Com a força-tarefa composta pelos militares, a Secretaria de Previdência estima um custo extra de R$ 14,5 milhões por mês, durante nove meses – o que daria um total de R$ 130,5 milhões. Segundo o governo, eles devem exercer atividades como organização, triagem, emissão de senhas e extratos, recepção e digitalização de documentos.
Bramante, do IBDP, lembra que a análise de processos de aposentadoria e de concessão de benefícios é complexa e não se pode esperar que os militares temporários assumam essa responsabilidade. “Mesmo para atividades mais simples, de atendimento no balcão, é complicado ter pessoas sem treinamento. Com a reforma da Previdência, muitos contribuintes têm ido às agências para entender as novas regras e precisam de orientação especializada.”
Até a primeira metade do ano passado, pouco mais de 10% dos servidores analisavam os pedidos. O governo quer liberar 2,1 mil para reforçar as análises.
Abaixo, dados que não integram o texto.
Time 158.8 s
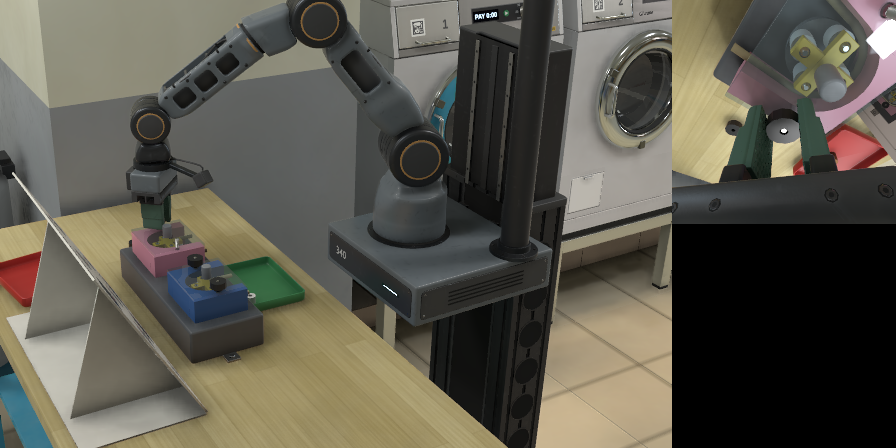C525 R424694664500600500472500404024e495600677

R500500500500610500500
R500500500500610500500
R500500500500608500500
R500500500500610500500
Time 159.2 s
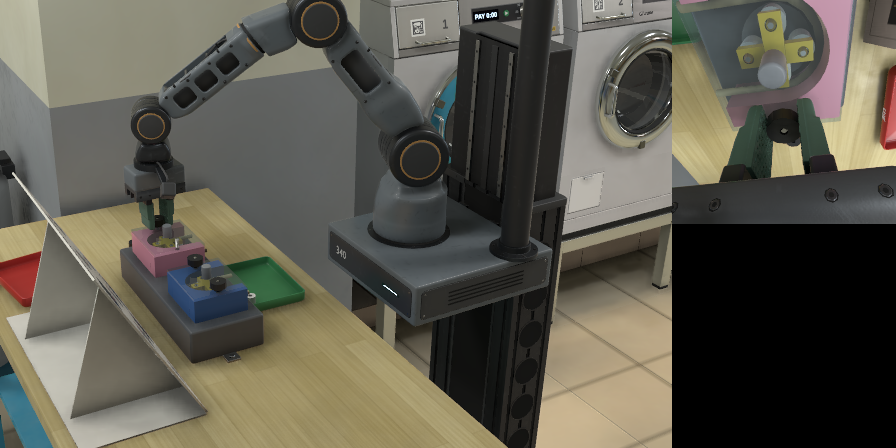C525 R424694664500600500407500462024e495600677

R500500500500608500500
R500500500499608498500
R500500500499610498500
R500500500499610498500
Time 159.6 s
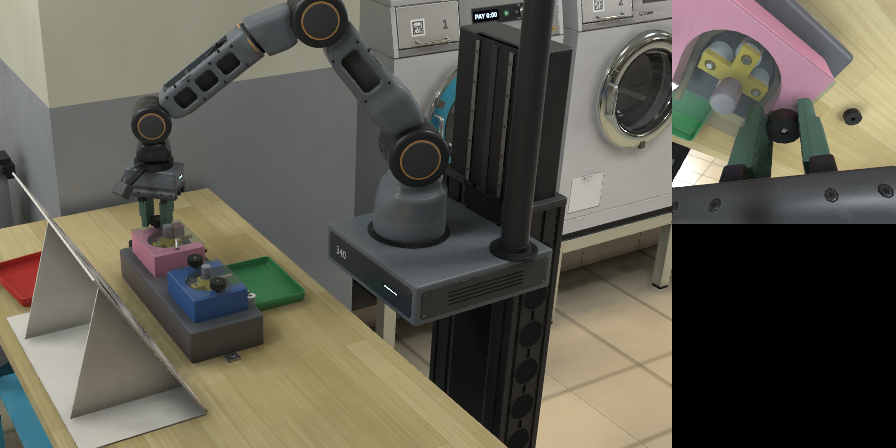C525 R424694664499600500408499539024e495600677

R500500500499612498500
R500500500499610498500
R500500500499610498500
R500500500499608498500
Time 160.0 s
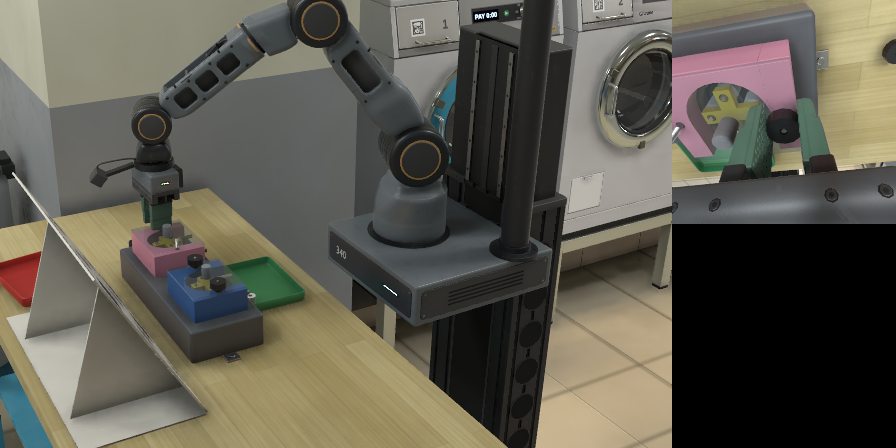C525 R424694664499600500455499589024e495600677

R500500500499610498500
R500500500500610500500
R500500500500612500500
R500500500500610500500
Funcionário do INSS há 26 anos, Moacir Lopes, que também é diretor da Fenasps (federação que representa os servidores), lembra que o déficit estimado no passado era de 16 mil servidores e que o último concurso foi feito há quatro anos.
“O INSS entrou numa espiral de inoperância e agora o governo quer colocar militares para executarem um trabalho para o qual não foram treinados para fazer. Por que não contratar servidores aposentados do próprio INSS, de forma emergencial?”, questiona Lopes.
Na última sexta-feira, 17, o Ministério Público junto ao Tribunal de Contas da União (TCU) ingressou com pedido de medida para suspender o recrutamento dos militares, argumentando que a medida viola a Constituição, ao prever contratação de uma carreira específica e sem realização de concurso público.
Segundo a Secretaria de Previdência, a seleção dos militares demanda um decreto presidencial e uma portaria ministerial e não há previsão legal para convocar servidores aposentados do próprio INSS. A autarquia também afirma que os seus sistemas começaram a ser atualizados em agosto do ano passado e que mais da metade deles já está atualizada.
195 dias de espera
Na fila do INSS à espera de benefício, os brasileiros chegam a aguardar seis meses e meio até uma resposta do órgão. Enquanto isso, o dinheiro não pinga na conta – é só depois do sinal verde do governo que os valores atrasados são pagos, com correção monetária. A maior espera é de quem solicita o benefício assistencial voltado para idosos e pessoas com deficiência de baixa renda (o chamado BPC): são 195 dias, em média.
A fila de pedidos no INSS transbordou após a transformação digital do órgão, em 2018, que eliminou uma porteira anterior que represava os requerimentos: a necessidade de agendamento para ingressar com a solicitação do benefício.
Ao retirar essa trava, o governo recebeu uma enxurrada de solicitações e não teve braço suficiente para atender à demanda: até o primeiro semestre do ano passado, só 2,7 mil dos 23 mil servidores atuavam na análise dos pedidos, que no período oscilaram entre 700 mil a um milhão por mês. No segundo semestre, a atual gestão triplicou a mão de obra que faz a análise, mas a herança acumulada ficou.
A situação mais dramática foi observada em julho do ano passado, quando os pedidos acumulados beiravam os 2,4 milhões. No início deste ano, caíram a 1,9 milhão – mais de dois terços deles, porém, sem uma resposta há mais de 45 dias, prazo legal para o INSS dizer se concede ou não o benefício.
Por trás da fila, no entanto, a radiografia da espera é diversa. Enquanto quem pede, por exemplo, o auxílio-doença, espera em média 23 dias por uma resposta, há quem fique mais de seis meses sem uma posição do órgão oficial.
No caso das aposentadorias, o tempo médio de concessão é de 125 dias. No caso das pensões, a espera fica em torno de 86 dias. No salário-maternidade, a média é de 63 dias.
O governo promete resolver o problema em seis meses, considerando o período de abril a setembro de 2020, quando espera colocar em operação os 7 mil militares que pretende contratar para funções administrativas no INSS. O objetivo é liberar 2,1 mil servidores do próprio órgão para reforçar as análises.